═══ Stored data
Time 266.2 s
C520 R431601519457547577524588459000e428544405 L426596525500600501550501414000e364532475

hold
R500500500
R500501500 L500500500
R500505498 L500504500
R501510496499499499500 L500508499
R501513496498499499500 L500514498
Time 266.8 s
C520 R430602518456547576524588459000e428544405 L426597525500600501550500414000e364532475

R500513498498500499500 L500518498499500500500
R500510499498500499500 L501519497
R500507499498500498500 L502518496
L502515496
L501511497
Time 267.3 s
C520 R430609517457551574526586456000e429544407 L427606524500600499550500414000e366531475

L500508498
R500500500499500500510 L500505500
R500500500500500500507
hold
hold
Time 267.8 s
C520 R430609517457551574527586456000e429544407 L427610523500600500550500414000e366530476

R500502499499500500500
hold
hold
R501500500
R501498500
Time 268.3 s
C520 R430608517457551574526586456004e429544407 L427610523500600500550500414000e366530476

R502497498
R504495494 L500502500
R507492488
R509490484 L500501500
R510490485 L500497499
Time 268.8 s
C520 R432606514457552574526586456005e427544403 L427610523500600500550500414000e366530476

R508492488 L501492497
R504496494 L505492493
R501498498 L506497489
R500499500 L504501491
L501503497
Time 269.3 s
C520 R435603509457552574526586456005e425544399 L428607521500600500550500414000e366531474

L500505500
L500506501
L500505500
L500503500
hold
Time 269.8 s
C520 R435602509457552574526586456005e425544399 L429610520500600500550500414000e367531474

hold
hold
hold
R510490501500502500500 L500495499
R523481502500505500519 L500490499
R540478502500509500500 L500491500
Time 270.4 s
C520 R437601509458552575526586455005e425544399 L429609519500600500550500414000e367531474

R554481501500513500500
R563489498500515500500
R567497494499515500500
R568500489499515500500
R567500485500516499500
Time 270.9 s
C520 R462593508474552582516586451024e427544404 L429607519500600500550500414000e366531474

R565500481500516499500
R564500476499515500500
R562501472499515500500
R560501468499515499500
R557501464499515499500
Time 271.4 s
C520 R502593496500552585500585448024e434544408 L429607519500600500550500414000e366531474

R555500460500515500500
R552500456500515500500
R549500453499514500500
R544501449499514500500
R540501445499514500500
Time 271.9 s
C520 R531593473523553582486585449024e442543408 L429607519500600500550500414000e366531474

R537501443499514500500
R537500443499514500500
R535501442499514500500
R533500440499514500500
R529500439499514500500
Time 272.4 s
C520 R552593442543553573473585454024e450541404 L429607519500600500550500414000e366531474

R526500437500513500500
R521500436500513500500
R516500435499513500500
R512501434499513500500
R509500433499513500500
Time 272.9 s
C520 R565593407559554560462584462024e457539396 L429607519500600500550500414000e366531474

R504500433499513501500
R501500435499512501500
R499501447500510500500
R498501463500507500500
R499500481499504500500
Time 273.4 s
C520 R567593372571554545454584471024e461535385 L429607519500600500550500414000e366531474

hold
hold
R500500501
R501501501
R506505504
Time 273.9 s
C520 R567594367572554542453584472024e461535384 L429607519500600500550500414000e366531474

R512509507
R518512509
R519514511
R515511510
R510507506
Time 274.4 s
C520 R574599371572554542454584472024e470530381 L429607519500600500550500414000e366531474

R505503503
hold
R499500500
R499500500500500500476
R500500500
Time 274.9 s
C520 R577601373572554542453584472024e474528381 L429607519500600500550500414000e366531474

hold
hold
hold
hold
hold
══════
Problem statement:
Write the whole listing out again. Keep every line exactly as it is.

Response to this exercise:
Time 266.2 s
C520 R431601519457547577524588459000e428544405 L426596525500600501550501414000e364532475

hold
R500500500
R500501500 L500500500
R500505498 L500504500
R501510496499499499500 L500508499
R501513496498499499500 L500514498
Time 266.8 s
C520 R430602518456547576524588459000e428544405 L426597525500600501550500414000e364532475

R500513498498500499500 L500518498499500500500
R500510499498500499500 L501519497
R500507499498500498500 L502518496
L502515496
L501511497
Time 267.3 s
C520 R430609517457551574526586456000e429544407 L427606524500600499550500414000e366531475

L500508498
R500500500499500500510 L500505500
R500500500500500500507
hold
hold
Time 267.8 s
C520 R430609517457551574527586456000e429544407 L427610523500600500550500414000e366530476

R500502499499500500500
hold
hold
R501500500
R501498500
Time 268.3 s
C520 R430608517457551574526586456004e429544407 L427610523500600500550500414000e366530476

R502497498
R504495494 L500502500
R507492488
R509490484 L500501500
R510490485 L500497499
Time 268.8 s
C520 R432606514457552574526586456005e427544403 L427610523500600500550500414000e366530476

R508492488 L501492497
R504496494 L505492493
R501498498 L506497489
R500499500 L504501491
L501503497
Time 269.3 s
C520 R435603509457552574526586456005e425544399 L428607521500600500550500414000e366531474

L500505500
L500506501
L500505500
L500503500
hold
Time 269.8 s
C520 R435602509457552574526586456005e425544399 L429610520500600500550500414000e367531474

hold
hold
hold
R510490501500502500500 L500495499
R523481502500505500519 L500490499
R540478502500509500500 L500491500
Time 270.4 s
C520 R437601509458552575526586455005e425544399 L429609519500600500550500414000e367531474

R554481501500513500500
R563489498500515500500
R567497494499515500500
R568500489499515500500
R567500485500516499500
Time 270.9 s
C520 R462593508474552582516586451024e427544404 L429607519500600500550500414000e366531474

R565500481500516499500
R564500476499515500500
R562501472499515500500
R560501468499515499500
R557501464499515499500
Time 271.4 s
C520 R502593496500552585500585448024e434544408 L429607519500600500550500414000e366531474

R555500460500515500500
R552500456500515500500
R549500453499514500500
R544501449499514500500
R540501445499514500500
Time 271.9 s
C520 R531593473523553582486585449024e442543408 L429607519500600500550500414000e366531474

R537501443499514500500
R537500443499514500500
R535501442499514500500
R533500440499514500500
R529500439499514500500
Time 272.4 s
C520 R552593442543553573473585454024e450541404 L429607519500600500550500414000e366531474

R526500437500513500500
R521500436500513500500
R516500435499513500500
R512501434499513500500
R509500433499513500500
Time 272.9 s
C520 R565593407559554560462584462024e457539396 L429607519500600500550500414000e366531474

R504500433499513501500
R501500435499512501500
R499501447500510500500
R498501463500507500500
R499500481499504500500
Time 273.4 s
C520 R567593372571554545454584471024e461535385 L429607519500600500550500414000e366531474

hold
hold
R500500501
R501501501
R506505504
Time 273.9 s
C520 R567594367572554542453584472024e461535384 L429607519500600500550500414000e366531474

R512509507
R518512509
R519514511
R515511510
R510507506
Time 274.4 s
C520 R574599371572554542454584472024e470530381 L429607519500600500550500414000e366531474

R505503503
hold
R499500500
R499500500500500500476
R500500500
Time 274.9 s
C520 R577601373572554542453584472024e474528381 L429607519500600500550500414000e366531474

hold
hold
hold
hold
hold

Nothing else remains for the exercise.